Don’t Let These Overlooked Costs Ruin Your Retirement

Author: Jacob Jackson

Most of us began building our retirement savings since the moment we started to work. So why is it that many Americans find themselves over their heads in bills after retirement, realizing that they may not have planned properly for their future? We want to be living carefree on a beach somewhere in our retirement, not meeting with financial advisors, calling out to family members for help, or taking out loans late in our lives.
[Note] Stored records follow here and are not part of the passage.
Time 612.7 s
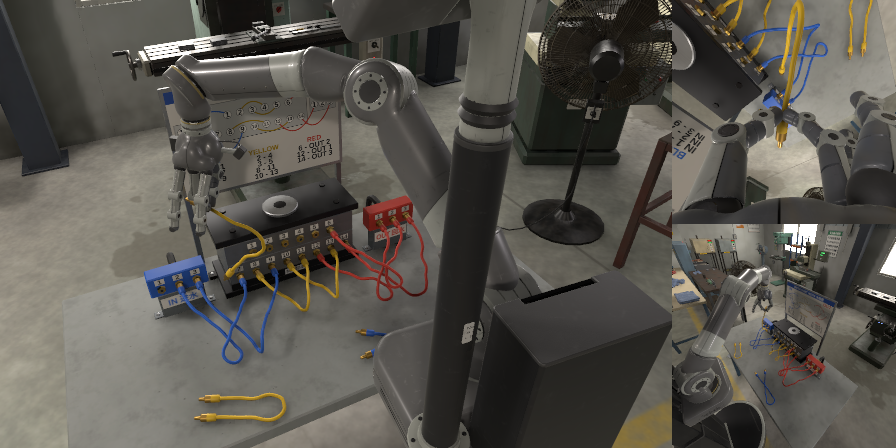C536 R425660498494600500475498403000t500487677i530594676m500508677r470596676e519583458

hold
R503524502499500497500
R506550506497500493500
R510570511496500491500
We all know we need to save for retirement, but we often don't know exactly what we're planning for. Blindly putting money aside will not optimize our retirement. By understanding the top overlooked retirement costs, we can begin to put into place concrete game plans given certain situations prevail. Understanding our particular situation in relation to these costs can help us ballpark and reassess our savings goals.(Also, see: 5 Myths That Could Hurt Your Retirement.)

Healthcare Costs

More and more Americans are becoming aware of the rising cost of healthcare in retirement. Yet, the majority of us are still shocked to find that the average couple over the age of 65 can expect to pay about $245,000 in healthcare costs alone through retirement, according to Fidelity's annual Retirement Health Care Cost Estimate. Due to medical advances, we're fortunately living longer; nevertheless, as we age, we become more prone to health complications. Gaps in Medicare coverage, along with high deductibles and other out-of-pocket expenses can inflate uncovered medical expenses and put a significant dent into hard-earned retirement savings. (For related reading, see: How To Make Sure Your Healthcare Costs Do Not Ruin Your Retirement.)

Unforeseen Taxes

If you've been exceptional at saving for retirement, you may find your income actually increasing after you stop working. The only downside is that your income tax bill will rise as a direct result. Retirement plans such as IRAs with required minimum distributions after the age of 70.5 will contribute to your taxable income and income tax bracket. It is important to note that failure to take the distribution can leave you with a penalty of 50% of the deficiency. Also, be aware of the fact that past a certain income threshold, Social Security benefits can also be taxable. If half of your total Social Security benefits plus your other income exceeds $32,000 for couples or $25,000 for singles, you may be required to make a payment to Uncle Sam. (To learn more, see: 5 Tax(ing) Retirement Mistakes.)

A Legal Battle

As we get older, more legal issues tend to arise. From family feuds to past business deals gone wrong, your assets are never 100% safe. Therefore, you must make sure that you have the proper cushions in place in the event of a legal battle. To stay on the defense, you should be aware of the benefits of tax-efficient retirement savings accounts such as a 401(k). Make sure to stay up to date on laws in place in your particular local jurisdiction regarding the safety of IRAs in the case of a lawsuit or bankruptcy. (To learn more, see: How to Protect Your Retirement From Lawsuits)

Newfound Leisure Time

Working hard in the cubicle, or out in the field, many of us imagine how amazing it will feel when we have all the time in the world to lie back and rest. But as we've probably all heard from retirees, the boredom starts to set in not too long after the well-deserved siesta. Use retirement as an opportunity to discover new hobbies, talents, friends and interests you may not have had time to focus on when working full-time.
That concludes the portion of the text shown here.